The Connecticut Health Insurance Exchange is moving forward despite delays at the federal level in distributing key guidance to states and carriers on how to structure exchanges and plans and which health benefits should be deemed “essential.”
The U.S. Department of Health and Human Services (HHS) as of last week had yet to issue key regulations and informal instructions to guide states in carrying out the provision of the Affordable Care Act requiring them to institute their own insurance exchanges or to partner with a federally backed exchange.
Connecticut Health Insurance Exchange (HIX) CEO Kevin Counihan said the state is ahead of the curve, having agreed to a set of minimum standards for plans participating in the exchange during the summer and having submitted a blueprint of its exchange to HHS in October.
With the election out of the way, Counihan said he expects to see “a torrent of guidance come out between now and Thanksgiving.”
“We’re highly dependent on a lot of federal agencies and a lot of state agencies to make this work,” he said. However, he added, “If the guidance and direction doesn’t come, it’s not going to slow us down.”
Under the Affordable Care Act, states are required to have a health insurance exchange in place by Jan. 1, 2014. Marketing for plans participating in each state’s exchange is set to begin in October 2013.
Counihan said Connecticut HIX representatives have met with most of the state’s existing health insurance carriers “to make this process easy and simple for state residents, for small businesses, for brokers, for navigators and for the health plans.”
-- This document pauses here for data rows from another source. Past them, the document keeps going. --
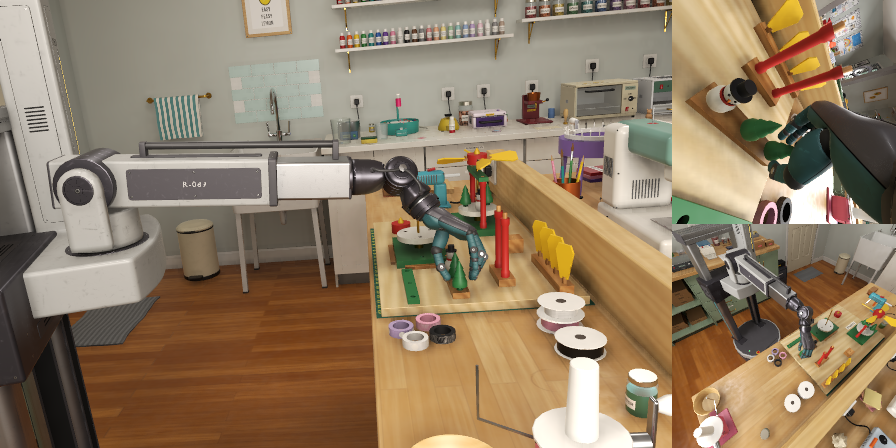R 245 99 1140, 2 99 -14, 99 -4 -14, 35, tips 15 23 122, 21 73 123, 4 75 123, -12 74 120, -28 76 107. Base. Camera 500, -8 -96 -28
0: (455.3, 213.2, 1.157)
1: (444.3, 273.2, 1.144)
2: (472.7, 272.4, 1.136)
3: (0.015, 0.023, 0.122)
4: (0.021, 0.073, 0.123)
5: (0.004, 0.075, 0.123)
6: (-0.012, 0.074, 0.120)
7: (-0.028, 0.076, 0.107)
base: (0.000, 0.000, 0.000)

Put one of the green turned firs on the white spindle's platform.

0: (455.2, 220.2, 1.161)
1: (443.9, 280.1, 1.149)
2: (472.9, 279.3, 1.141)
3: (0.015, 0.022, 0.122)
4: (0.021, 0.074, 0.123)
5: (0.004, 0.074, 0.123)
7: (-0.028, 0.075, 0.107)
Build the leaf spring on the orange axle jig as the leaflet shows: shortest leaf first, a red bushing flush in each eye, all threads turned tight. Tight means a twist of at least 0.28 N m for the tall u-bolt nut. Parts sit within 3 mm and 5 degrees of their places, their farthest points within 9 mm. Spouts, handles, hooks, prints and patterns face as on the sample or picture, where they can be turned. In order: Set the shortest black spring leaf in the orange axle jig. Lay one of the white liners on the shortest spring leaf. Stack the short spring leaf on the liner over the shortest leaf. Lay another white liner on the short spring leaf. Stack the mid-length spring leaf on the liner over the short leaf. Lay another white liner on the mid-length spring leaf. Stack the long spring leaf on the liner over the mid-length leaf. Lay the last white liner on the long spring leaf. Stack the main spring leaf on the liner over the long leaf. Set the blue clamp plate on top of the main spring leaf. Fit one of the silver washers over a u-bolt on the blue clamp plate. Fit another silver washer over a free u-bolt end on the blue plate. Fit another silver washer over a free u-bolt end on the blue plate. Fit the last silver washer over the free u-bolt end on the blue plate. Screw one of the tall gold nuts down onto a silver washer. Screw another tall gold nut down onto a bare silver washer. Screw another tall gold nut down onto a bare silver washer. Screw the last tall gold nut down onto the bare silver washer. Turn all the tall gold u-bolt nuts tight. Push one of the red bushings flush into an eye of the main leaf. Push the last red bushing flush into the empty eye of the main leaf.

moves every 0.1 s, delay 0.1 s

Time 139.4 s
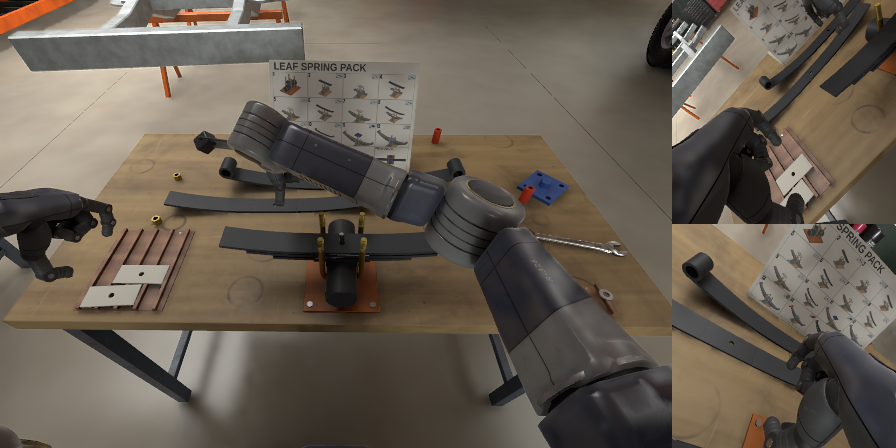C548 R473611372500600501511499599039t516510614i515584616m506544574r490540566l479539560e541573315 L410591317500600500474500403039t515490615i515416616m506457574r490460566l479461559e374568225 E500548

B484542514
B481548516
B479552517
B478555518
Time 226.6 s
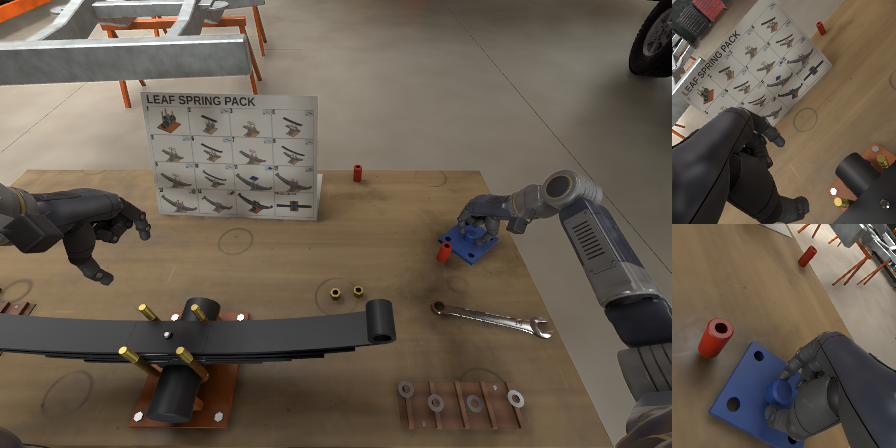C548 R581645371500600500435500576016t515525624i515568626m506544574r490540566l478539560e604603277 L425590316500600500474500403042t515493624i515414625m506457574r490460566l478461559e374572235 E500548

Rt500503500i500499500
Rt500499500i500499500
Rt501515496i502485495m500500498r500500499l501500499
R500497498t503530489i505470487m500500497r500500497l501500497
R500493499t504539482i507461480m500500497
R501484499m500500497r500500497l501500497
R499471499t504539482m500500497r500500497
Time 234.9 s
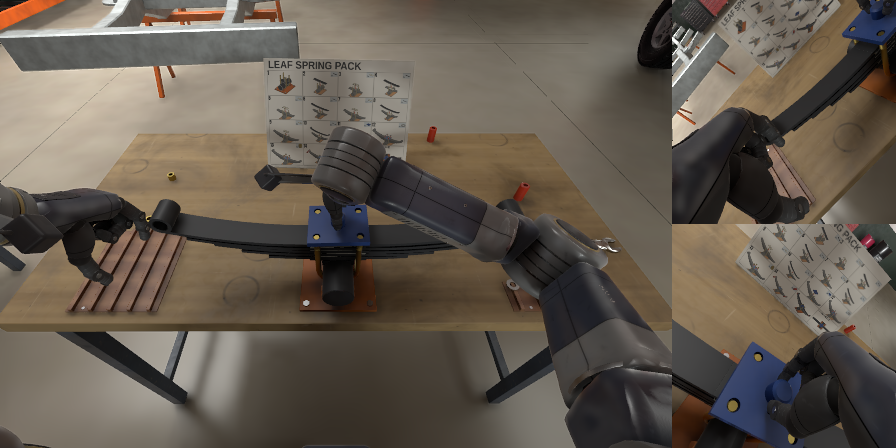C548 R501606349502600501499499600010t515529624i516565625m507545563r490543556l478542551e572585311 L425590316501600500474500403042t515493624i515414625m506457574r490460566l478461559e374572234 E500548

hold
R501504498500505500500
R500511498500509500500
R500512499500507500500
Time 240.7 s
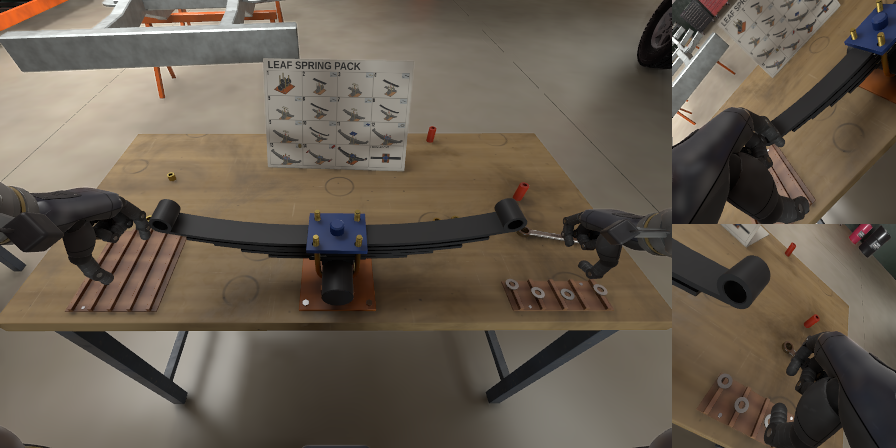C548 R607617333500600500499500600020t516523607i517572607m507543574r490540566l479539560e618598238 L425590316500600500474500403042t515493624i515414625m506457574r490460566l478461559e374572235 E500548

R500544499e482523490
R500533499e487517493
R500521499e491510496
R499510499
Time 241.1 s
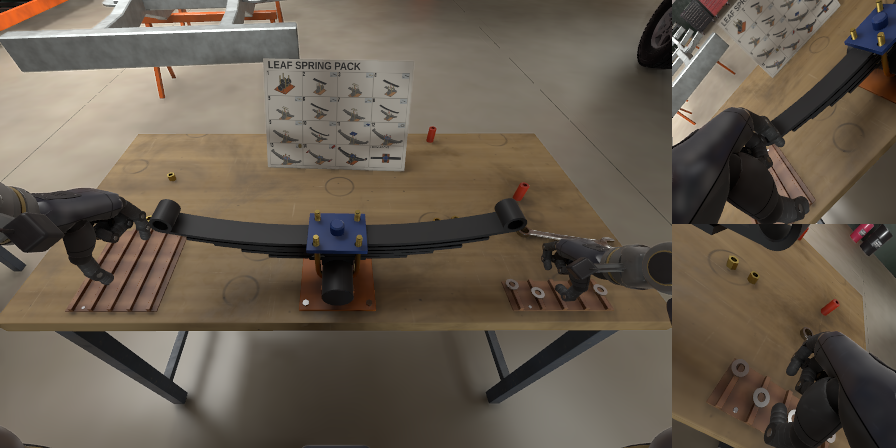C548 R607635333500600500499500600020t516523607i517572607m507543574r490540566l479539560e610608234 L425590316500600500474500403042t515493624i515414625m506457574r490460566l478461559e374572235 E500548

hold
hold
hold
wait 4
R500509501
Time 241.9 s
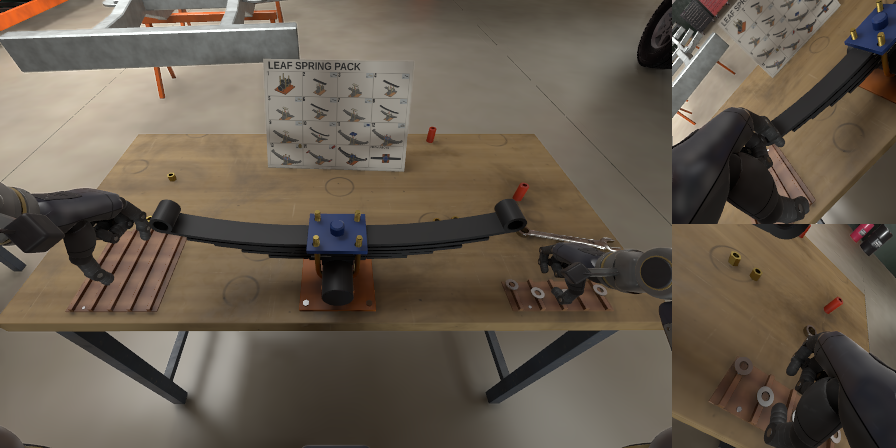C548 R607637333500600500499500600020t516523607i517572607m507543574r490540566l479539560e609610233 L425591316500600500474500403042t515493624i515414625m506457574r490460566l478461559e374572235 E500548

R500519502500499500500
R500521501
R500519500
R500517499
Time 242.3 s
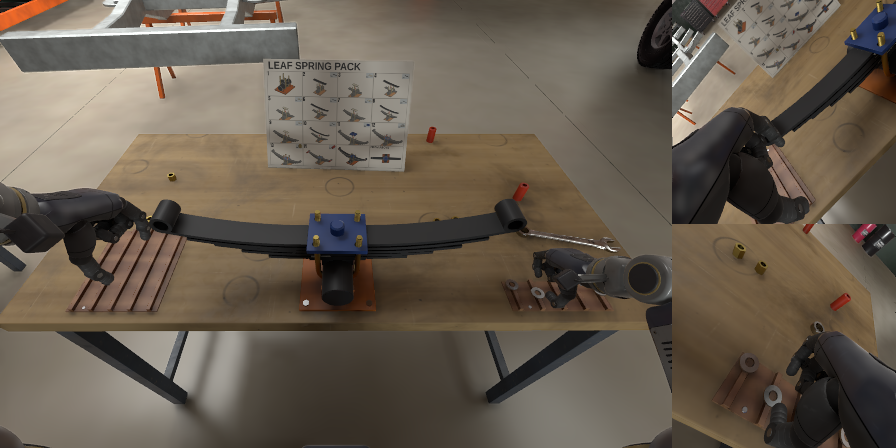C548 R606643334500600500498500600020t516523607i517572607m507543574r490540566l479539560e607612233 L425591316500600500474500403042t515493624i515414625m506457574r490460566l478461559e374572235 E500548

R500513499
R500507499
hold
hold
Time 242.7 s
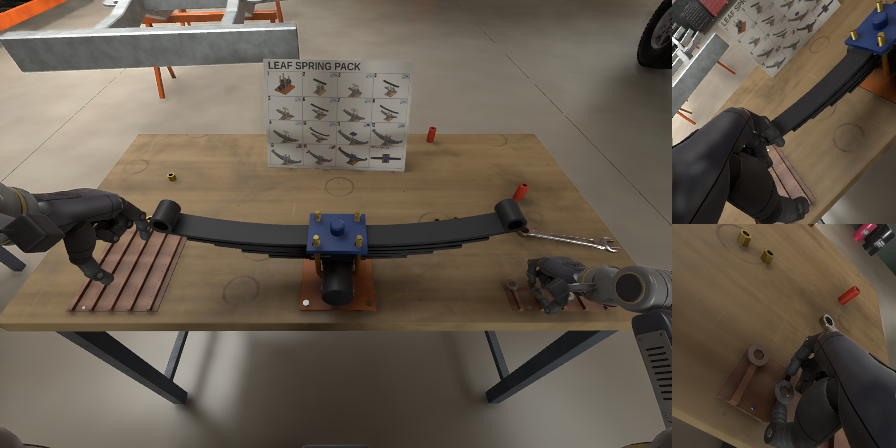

Some business officials have questioned whether Connecticut HIX, which is a quasi-governmental agency with a 14-member advisory board, set the bar too high in determining the minimum standards, or essential health benefits, for plans that will be marketed through the state exchange.
“One of the concerns is that the state is going to be offering very expensive plans through that exchange to the public,” said Jennifer Herz, who as assistant counsel for the Connecticut Business & Industry Association (CBIA) focuses on health care legislation and public policy.
“That’s the issue – that we’re trying through the exchange to offer an alternative and the essential health benefits package is just a very rich baseline to work from,” Herz said. “It doesn’t really provide a lot of room to maneuver.”
Counihan defended the exchange’s essential benefits package, which is modeled after ConnecticCare’s health maintenance organization (HMO) plan.
“Our board of directors picked a plan which is one of the most popular small group plans in the state,” he said. “It wasn’t made up from scratch – it was an existing plan marketed by one of the premier carriers in the state.”
Counihan predicted that federal subsidies enacted by the Affordable Care Act designed to help individuals and families to pay for health care coverage “are going to prove to be very popular and attractive” in Connecticut, where he said about 10 percent of the population is currently uninsured.
The subsidies are available to individuals and families with incomes up to 400 percent of the federal poverty level, which for a family of four equates to about $92,000.
Furthermore, Counihan said that by providing an orderly marketplace for comparing coverage plans, Connecticut HIX and other states’ exchanges will act as catalysts to drive discussion around projected long-term increases in the cost of delivering health care.
“Because frankly, that’s the 800-pound gorilla that we’re all facing nationally,” he said. “This first step of getting people insured, getting the exchange up and running, it’s really a first step for a broader mission.”
With regard to the subsidies currently dictated by the Affordable Care Act, Counihan acknowledged speculation that Congress could re-tool parts of the bill as part of efforts to trim spending that promise to occupy much of the current lame-duck session.
“There’s all kinds of speculation that negotiations around the fiscal cliff could involve the ACA to some degree, Medicaid, and other policy issues … I just have no idea,” he said. “I think almost anybody would say that this law is going to keep evolving, that the policies are going to keep changing. It’s so big and comprehensive that it’s going to need fine-tuning.”